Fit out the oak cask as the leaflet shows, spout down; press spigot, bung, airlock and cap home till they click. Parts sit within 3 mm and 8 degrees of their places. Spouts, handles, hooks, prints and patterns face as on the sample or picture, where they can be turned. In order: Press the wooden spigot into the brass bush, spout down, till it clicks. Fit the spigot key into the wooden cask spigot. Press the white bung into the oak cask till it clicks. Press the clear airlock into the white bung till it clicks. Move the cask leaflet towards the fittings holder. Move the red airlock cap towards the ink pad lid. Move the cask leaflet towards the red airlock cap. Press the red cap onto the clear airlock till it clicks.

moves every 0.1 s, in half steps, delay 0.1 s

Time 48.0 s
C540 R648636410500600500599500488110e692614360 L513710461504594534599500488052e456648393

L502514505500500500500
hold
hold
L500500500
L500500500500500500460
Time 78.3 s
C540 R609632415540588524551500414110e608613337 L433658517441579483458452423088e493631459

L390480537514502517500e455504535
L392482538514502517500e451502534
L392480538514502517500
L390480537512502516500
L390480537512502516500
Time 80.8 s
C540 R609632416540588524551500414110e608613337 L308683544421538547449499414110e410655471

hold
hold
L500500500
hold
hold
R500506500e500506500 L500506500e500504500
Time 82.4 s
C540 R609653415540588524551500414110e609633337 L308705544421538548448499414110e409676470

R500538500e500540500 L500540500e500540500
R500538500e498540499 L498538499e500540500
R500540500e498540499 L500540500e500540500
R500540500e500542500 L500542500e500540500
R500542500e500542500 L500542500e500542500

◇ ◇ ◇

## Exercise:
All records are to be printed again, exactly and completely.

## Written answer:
Fit out the oak cask as the leaflet shows, spout down; press spigot, bung, airlock and cap home till they click. Parts sit within 3 mm and 8 degrees of their places. Spouts, handles, hooks, prints and patterns face as on the sample or picture, where they can be turned. In order: Press the wooden spigot into the brass bush, spout down, till it clicks. Fit the spigot key into the wooden cask spigot. Press the white bung into the oak cask till it clicks. Press the clear airlock into the white bung till it clicks. Move the cask leaflet towards the fittings holder. Move the red airlock cap towards the ink pad lid. Move the cask leaflet towards the red airlock cap. Press the red cap onto the clear airlock till it clicks.

moves every 0.1 s, in half steps, delay 0.1 s

Time 48.0 s
C540 R648636410500600500599500488110e692614360 L513710461504594534599500488052e456648393

L502514505500500500500
hold
hold
L500500500
L500500500500500500460
Time 78.3 s
C540 R609632415540588524551500414110e608613337 L433658517441579483458452423088e493631459

L390480537514502517500e455504535
L392482538514502517500e451502534
L392480538514502517500
L390480537512502516500
L390480537512502516500
Time 80.8 s
C540 R609632416540588524551500414110e608613337 L308683544421538547449499414110e410655471

hold
hold
L500500500
hold
hold
R500506500e500506500 L500506500e500504500
Time 82.4 s
C540 R609653415540588524551500414110e609633337 L308705544421538548448499414110e409676470

R500538500e500540500 L500540500e500540500
R500538500e498540499 L498538499e500540500
R500540500e498540499 L500540500e500540500
R500540500e500542500 L500542500e500540500
R500542500e500542500 L500542500e500542500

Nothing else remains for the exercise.